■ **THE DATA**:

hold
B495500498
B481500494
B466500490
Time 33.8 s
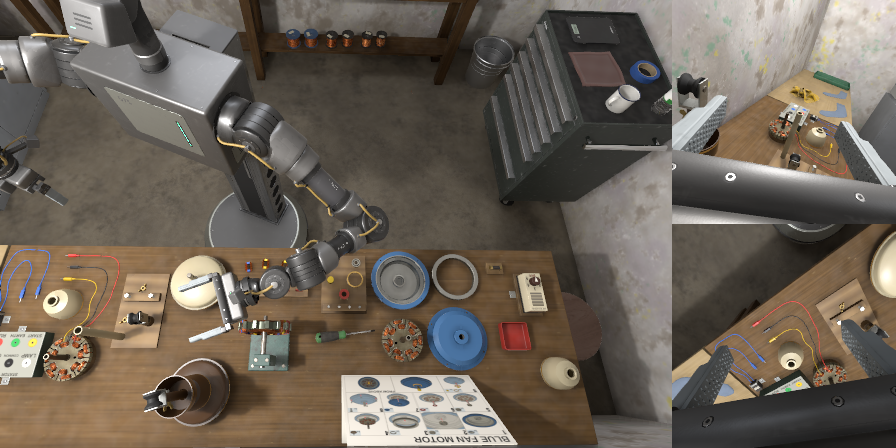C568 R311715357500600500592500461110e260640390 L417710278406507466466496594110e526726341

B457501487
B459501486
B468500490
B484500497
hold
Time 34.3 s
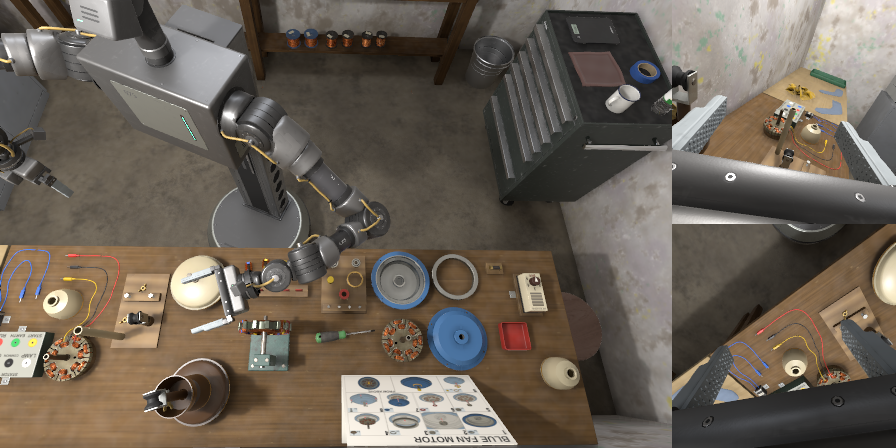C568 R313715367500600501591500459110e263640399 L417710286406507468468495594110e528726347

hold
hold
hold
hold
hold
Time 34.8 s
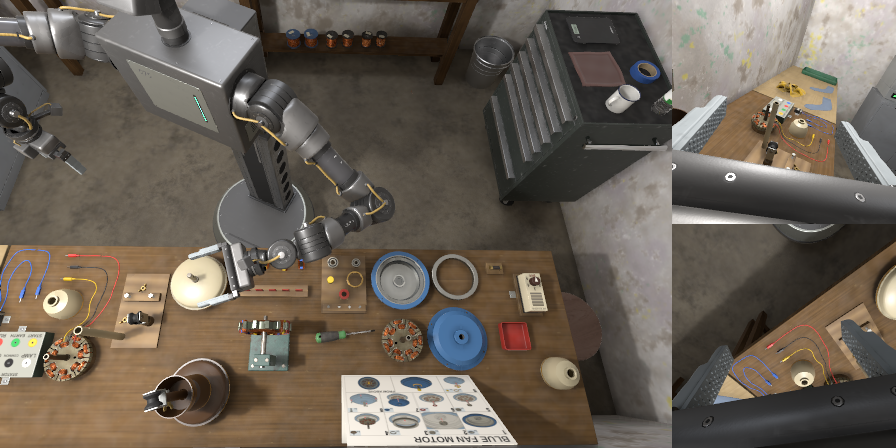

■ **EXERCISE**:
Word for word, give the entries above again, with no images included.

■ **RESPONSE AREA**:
hold
B495500498
B481500494
B466500490
Time 33.8 s
C568 R311715357500600500592500461110e260640390 L417710278406507466466496594110e526726341

B457501487
B459501486
B468500490
B484500497
hold
Time 34.3 s
C568 R313715367500600501591500459110e263640399 L417710286406507468468495594110e528726347

hold
hold
hold
hold
hold
Time 34.8 s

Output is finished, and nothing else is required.